Gosta de poesia? O rapaz pegou o folhetim e tencionava seguir. Mas o poeta o parou tocando lhe o ombro levemente. Só peço uma colaboração. O rapaz entregou o folhetim à moça que o acompanhava e tirou da carteira umas moedas, que entregou ao pedinte.

Poesia? Gosta de poesia? ...

Em cinquenta minutos o homem tinha conseguido apenas umas moedas que somavam menos de R$ 1,00. Haveria ali poesia?

Dizem que o dinheiro muda as pessoas. A falta, também. E, se mudamos com ou sem, nomear e classificar os agentes da mudança parece um mero exercício fútil que nos propomos para ocupar a mente.

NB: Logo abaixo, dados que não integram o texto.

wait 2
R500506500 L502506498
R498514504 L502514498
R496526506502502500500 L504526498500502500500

sábado, 6 de fevereiro de 2010

A sinceridade é uma virtude?

A sinceridade ao falar de si só é reconhecida como virtude no homem medíocre. Naquele melhor do que a maioria, a sinceridade é tomada por arrogância; e no homem ruim, essa mesma sinceridade não é nada mais do que sem-vergonhice.

quinta-feira, 7 de janeiro de 2010

O Médico e o Monstro

Recomendo o último capítulo do Dr. Jekyll and Mr. Hyde, de Robert Louis Stevenson... Não que o resto do livro não seja bom, mas é que sendo uma história muito conhecida, o mistério que se constrói ao longo do livro não cativa, já que sabemos a solução desde o início. Por outro lado, o último capítulo é praticamente um ensaio sobre a natureza humana e vale a pena ser lido, mesmo que já se conheça a trama.... aliás, se alguém ainda não conhece a solução do mistério, sugiro que leia logo o livro antes que alguma reportagem, filme ou conversa de bar estrague o prazer desta leitura! E, novamente: Mesmo que já conheça a história por outros meios, não deixe de ler o último capítulo, que não demora nada e juro que não há inconvenientes em começar a leitura neste ponto!